El complejo por el que andaban era una rama barata de los rascacielos Drygate, edificada para pensionistas y gente enfermiza y donde no se admitían los niños. Las modestas parcelas de césped entre edificios estaban salpicadas de rocas areniscas amarillas gigantes, recuerdo de tiempos monumentales.
– Esto es lo único que queda de la cárcel de Duke Street. ¿Ves allá? -Terry le señalaba el fondo de un trozo de pared amarilla-. Allí estaba la celda de los condenados a muerte. Solían colgarlos en aquella parcela de césped.
Paddy miraba y asentía con la cabeza, fingiendo escuchar.
– Estás muy callada hoy.
Ella respondió con un gruñido. Tenía miedo de hablar. El pánico le inflamaba el fondo de la garganta y la ahogaba. Si hablaba, podía sencillamente denunciarse.
– Y pareces hecha polvo.
– Déjame en paz.
Pero sabía que tenía razón. La noche anterior apenas había dormido.

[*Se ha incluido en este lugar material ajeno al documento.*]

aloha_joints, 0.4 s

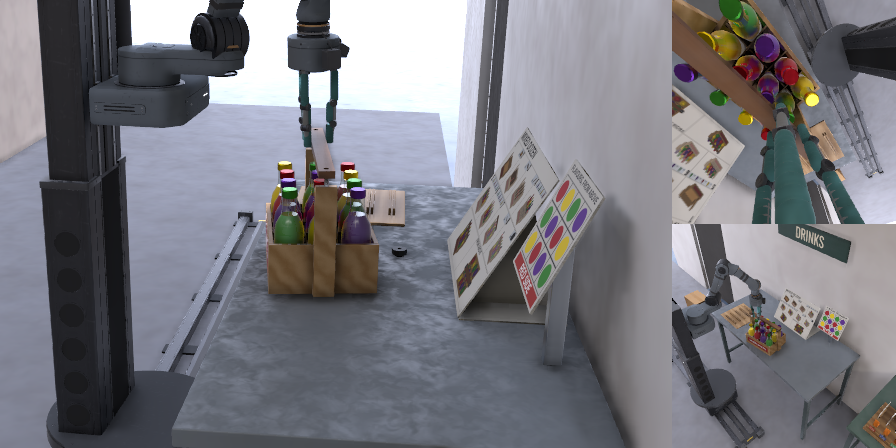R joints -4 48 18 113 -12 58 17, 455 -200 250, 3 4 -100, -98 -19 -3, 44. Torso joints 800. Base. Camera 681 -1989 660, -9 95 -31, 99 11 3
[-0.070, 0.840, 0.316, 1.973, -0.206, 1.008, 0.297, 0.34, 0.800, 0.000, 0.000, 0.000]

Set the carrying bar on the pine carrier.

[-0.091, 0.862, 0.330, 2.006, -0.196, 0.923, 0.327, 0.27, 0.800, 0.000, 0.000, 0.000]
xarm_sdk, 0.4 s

Yació en su cama con los ojos abiertos de par en par, trazando cenefas en el techo mientras pensaba en Callum y lo que había dicho. Yació despierta mirándolo desde todos los ángulos posibles, lo malinterpretaba voluntariamente e intentaba hacerlo sonar cómodamente. A las tres y media, se reconoció finalmente que Callum le estaba diciendo que Naismith era inocente.
– Bueno -dijo Terry animado-; Tracy Dempsie, ¿hay algo más de lo que quieras advertirme de ella?
– La moqueta de la entrada es horrenda.
Él asintió, muy serio, con la cabeza.
– Gracias por decírmelo; no me habría gustado nada que me pillara desprevenido.
Paddy sonrió ante la inesperada respuesta. Terry era siempre ligeramente más agudo de lo que ella esperaba que fuera. Miró hacia él y le vio la barriguita temblando bajo la camiseta al poner el pie en el peldaño.
– Te veo -musitó él.
Levantó los ojos y se lo encontró mirando al suelo.
– ¿Qué ves?
– A ti, mirándome con ojos encantadores.
Ella sonrió y se dio cuenta de que se le llenaban los ojos de emoción. Le habría resultado más fácil de soportar si no fuera tan cariñoso.
Mientras parpadeaba para esconder un asomo de culpabilidad, Paddy lo guió a través del suelo desmenuzado del aparcamiento hasta el vestíbulo del Drygate. Los dos ascensores estaban estropeados: había una pequeña nota escrita a mano con mayúsculas irregulares pegada a las puertas de los ascensores.
Subieron penosamente la triste escalera, apartando botes de cola y bolsas de plástico en un descansillo, y las páginas sueltas de una revista pornográfica, en otro. Paddy dejó que Terry fuera delante para no exponerse a que le mirara el gordo trasero.
Al llegar al piso de Tracy, la fuerza de succión del viento presionaba tanto la puerta que Paddy tuvo que apoyarse con todo su peso para abrirla. El viento ensordecedor le alisaba el pelo y le hinchaba el abrigo. Terry se aferraba al cuello de su gruesa cazadora de piel mientras avanzaban siguiendo la pared interior de la balconada. Paddy llamó con fuerza a la puerta de Tracy Dempsie.
Tenía la mano levantada para volver a aporrearla cuando Tracy la abrió. Se había tomado una pastilla o dos de más, y llevaba el batín mal abrochado. Al ver a Paddy, parpadeó lentamente y le llevó el cigarrillo a los labios. La punta de ceniza caliente salió volando hacia su pelo, y llegó a chamuscarle un mechón.